Well might the once lofty-turbaned, long-bearded, grave-looking áqá (mullá), who had so insolently concerned himself with every department of human activity, as he sits, hatless, clean shaven, in the seclusion of his home, and perhaps listening to the strains of western music, blared upon the ethers of his native land, pause to reflect for a while on the vanished splendors of his defunct empire. Well might he muse upon the havoc which the rising tide of nationalism and skepticism has wrought in the adamantine traditions of his country. Well might he recollect the halcyon days when, seated on a donkey, and parading through the bázárs and maydáns of his native town, an eager but deluded multitude would rush to kiss with fervor not only his hands, but also the tail of the animal on which he rode. Well might he remember the blind zeal with which they acclaimed his acts, and the prodigies and miracles they ascribed to their performance.

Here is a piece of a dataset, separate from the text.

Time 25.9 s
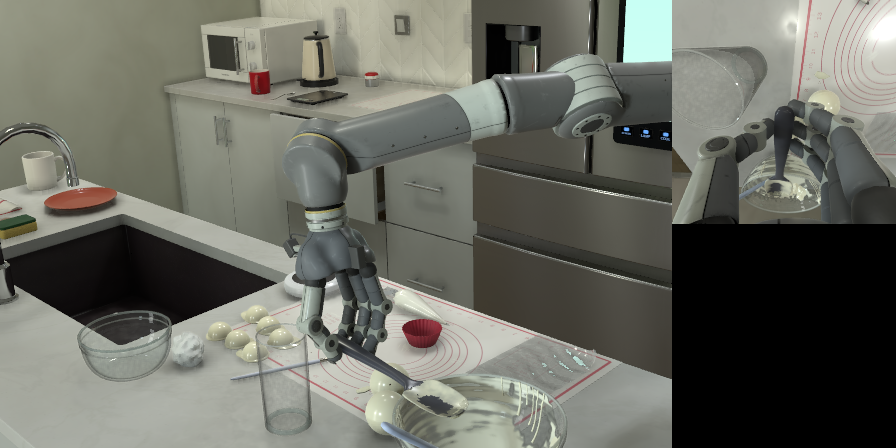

He might indeed look back further, and call to mind the reign of those pious Safaví monarchs, who delighted to call themselves “dogs of the threshold of the Immaculate Imáms,” how one of those kings was induced to go on foot before the mujtahid as he rode through the maydán-i-Sháh, the main square of Iṣfahán, as a mark of royal subservience to the favorite minister of the Hidden Imám, a minister who, as distinct from the Sháh’s title, styled himself “the servant of the Lord of Saintship (Imám ‘Alí).”
Was it not, he might well ponder, this same Sháh Abbás the Great who had been arrogantly addressed by another mujtahid as “the founder of a borrowed empire,” implying that the kingdom of the “king of kings” really belonged to the expected Imám, and was held by the Sháh solely in the capacity of a temporary trustee? Was it not this same Sháh who walked the entire distance of eight hundred miles from Iṣfahán to Mashhad, the “special glory of the Shí’ih world,” to offer his prayers, in the only way that befitted the sháhansháh, at the shrine of the Imám Riḍá, and who trimmed the thousand candles which adorned its courts? Had not Sháh Tahmásp, on receiving an epistle, penned by yet another mujtahid, sprung to his feet, placed it on his eyes, kissed it with rapture, 95 and, because he had been addressed as “brother,” ordered it to be placed within his winding-sheet and buried with him?
Might not that same mullá ponder the torrents of blood which, during the long years when he enjoyed impunity of conduct, flowed at his behest, the flamboyant anathemas he pronounced, and the great army of orphans and widows, of the disinherited, the dishonored, the destitute, and the homeless which, on the Day of Reckoning, were, with one accord, to cry out for vengeance, and invoke the malediction of God upon him?
That infamous crew had indeed merited the degradation in which it had sunk. Persistently ignoring the sentence of doom which the finger of Bahá’u’lláh had traced upon the wall, it pursued, for well nigh a hundred years, its fatal course, until, at the appointed hour, its death knell was sounded by those spiritual, revolutionary forces which, synchronizing with the first dawnings of the World Order of His Faith, are upsetting the equilibrium, and throwing into such confusion, the ancient institutions of mankind.